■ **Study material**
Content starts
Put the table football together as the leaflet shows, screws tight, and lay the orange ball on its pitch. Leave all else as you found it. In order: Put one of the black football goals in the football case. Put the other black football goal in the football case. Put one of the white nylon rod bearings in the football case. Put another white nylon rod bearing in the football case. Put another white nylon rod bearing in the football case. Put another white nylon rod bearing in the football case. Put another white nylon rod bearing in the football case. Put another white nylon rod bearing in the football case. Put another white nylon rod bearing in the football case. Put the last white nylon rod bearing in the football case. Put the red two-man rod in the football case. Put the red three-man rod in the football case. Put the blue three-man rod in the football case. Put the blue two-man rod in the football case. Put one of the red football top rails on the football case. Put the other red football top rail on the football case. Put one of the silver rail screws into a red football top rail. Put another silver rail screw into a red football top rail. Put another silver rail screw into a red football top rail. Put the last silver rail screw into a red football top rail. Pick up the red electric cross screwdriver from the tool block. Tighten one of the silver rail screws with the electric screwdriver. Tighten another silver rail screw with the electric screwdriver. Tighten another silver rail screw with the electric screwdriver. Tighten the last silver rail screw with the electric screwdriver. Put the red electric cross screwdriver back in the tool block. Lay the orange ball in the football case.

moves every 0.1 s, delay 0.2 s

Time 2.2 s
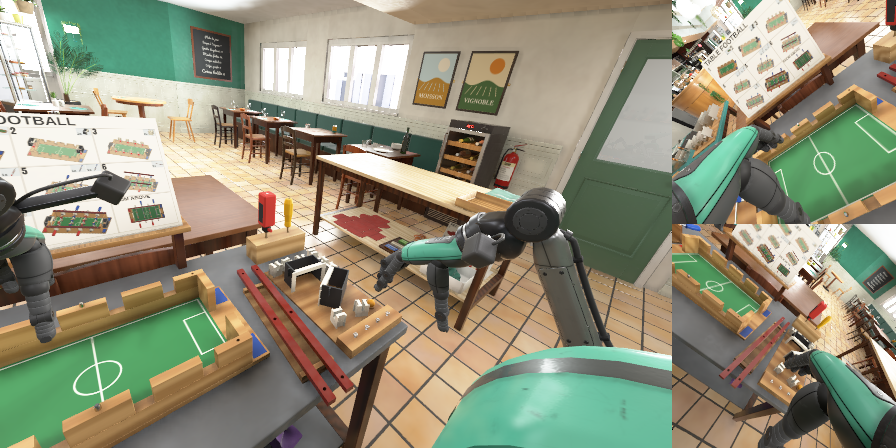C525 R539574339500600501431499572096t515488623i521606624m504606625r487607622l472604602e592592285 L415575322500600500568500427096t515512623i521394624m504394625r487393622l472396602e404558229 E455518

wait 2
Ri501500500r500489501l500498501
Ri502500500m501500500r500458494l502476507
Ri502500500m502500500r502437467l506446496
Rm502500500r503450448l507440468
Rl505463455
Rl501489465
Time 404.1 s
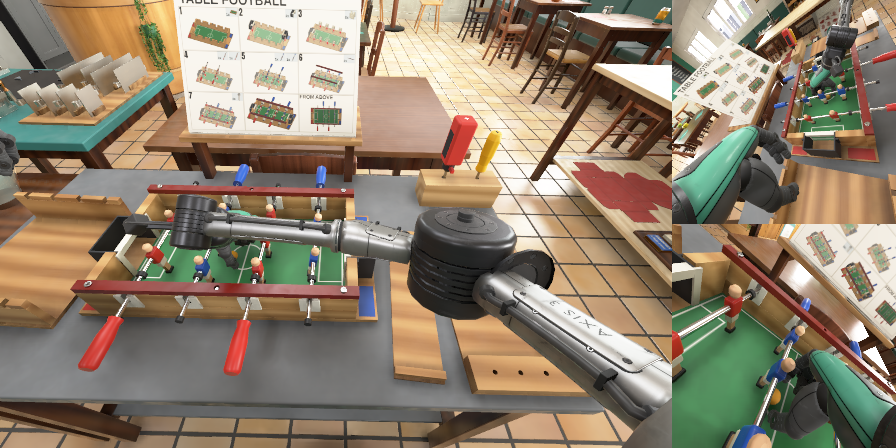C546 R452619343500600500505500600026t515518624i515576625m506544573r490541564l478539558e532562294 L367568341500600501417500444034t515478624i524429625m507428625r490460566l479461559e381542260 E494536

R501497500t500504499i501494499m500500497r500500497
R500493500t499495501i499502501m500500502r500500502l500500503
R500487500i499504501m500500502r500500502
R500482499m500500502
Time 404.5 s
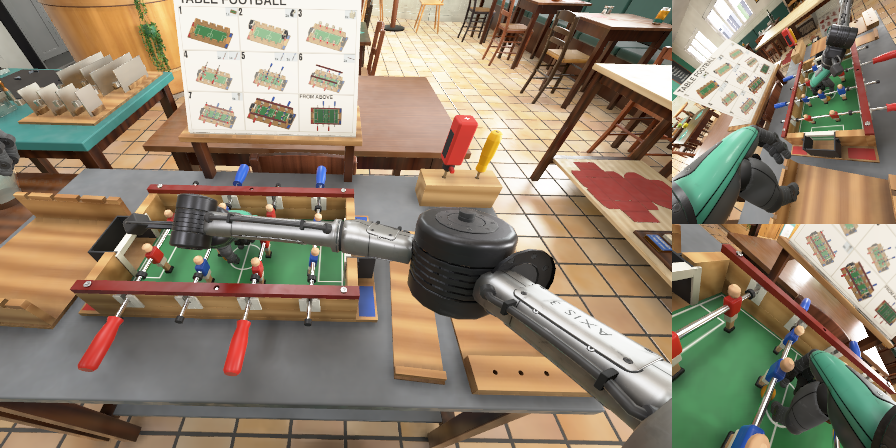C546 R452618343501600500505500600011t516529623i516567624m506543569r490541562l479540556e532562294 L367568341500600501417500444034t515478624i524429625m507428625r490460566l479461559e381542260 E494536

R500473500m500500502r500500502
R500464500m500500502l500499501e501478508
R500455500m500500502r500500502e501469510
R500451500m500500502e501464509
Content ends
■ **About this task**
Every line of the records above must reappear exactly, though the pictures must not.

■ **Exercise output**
Put the table football together as the leaflet shows, screws tight, and lay the orange ball on its pitch. Leave all else as you found it. In order: Put one of the black football goals in the football case. Put the other black football goal in the football case. Put one of the white nylon rod bearings in the football case. Put another white nylon rod bearing in the football case. Put another white nylon rod bearing in the football case. Put another white nylon rod bearing in the football case. Put another white nylon rod bearing in the football case. Put another white nylon rod bearing in the football case. Put another white nylon rod bearing in the football case. Put the last white nylon rod bearing in the football case. Put the red two-man rod in the football case. Put the red three-man rod in the football case. Put the blue three-man rod in the football case. Put the blue two-man rod in the football case. Put one of the red football top rails on the football case. Put the other red football top rail on the football case. Put one of the silver rail screws into a red football top rail. Put another silver rail screw into a red football top rail. Put another silver rail screw into a red football top rail. Put the last silver rail screw into a red football top rail. Pick up the red electric cross screwdriver from the tool block. Tighten one of the silver rail screws with the electric screwdriver. Tighten another silver rail screw with the electric screwdriver. Tighten another silver rail screw with the electric screwdriver. Tighten the last silver rail screw with the electric screwdriver. Put the red electric cross screwdriver back in the tool block. Lay the orange ball in the football case.

moves every 0.1 s, delay 0.2 s

Time 2.2 s
C525 R539574339500600501431499572096t515488623i521606624m504606625r487607622l472604602e592592285 L415575322500600500568500427096t515512623i521394624m504394625r487393622l472396602e404558229 E455518

wait 2
Ri501500500r500489501l500498501
Ri502500500m501500500r500458494l502476507
Ri502500500m502500500r502437467l506446496
Rm502500500r503450448l507440468
Rl505463455
Rl501489465
Time 404.1 s
C546 R452619343500600500505500600026t515518624i515576625m506544573r490541564l478539558e532562294 L367568341500600501417500444034t515478624i524429625m507428625r490460566l479461559e381542260 E494536

R501497500t500504499i501494499m500500497r500500497
R500493500t499495501i499502501m500500502r500500502l500500503
R500487500i499504501m500500502r500500502
R500482499m500500502
Time 404.5 s
C546 R452618343501600500505500600011t516529623i516567624m506543569r490541562l479540556e532562294 L367568341500600501417500444034t515478624i524429625m507428625r490460566l479461559e381542260 E494536

R500473500m500500502r500500502
R500464500m500500502l500499501e501478508
R500455500m500500502r500500502e501469510
R500451500m500500502e501464509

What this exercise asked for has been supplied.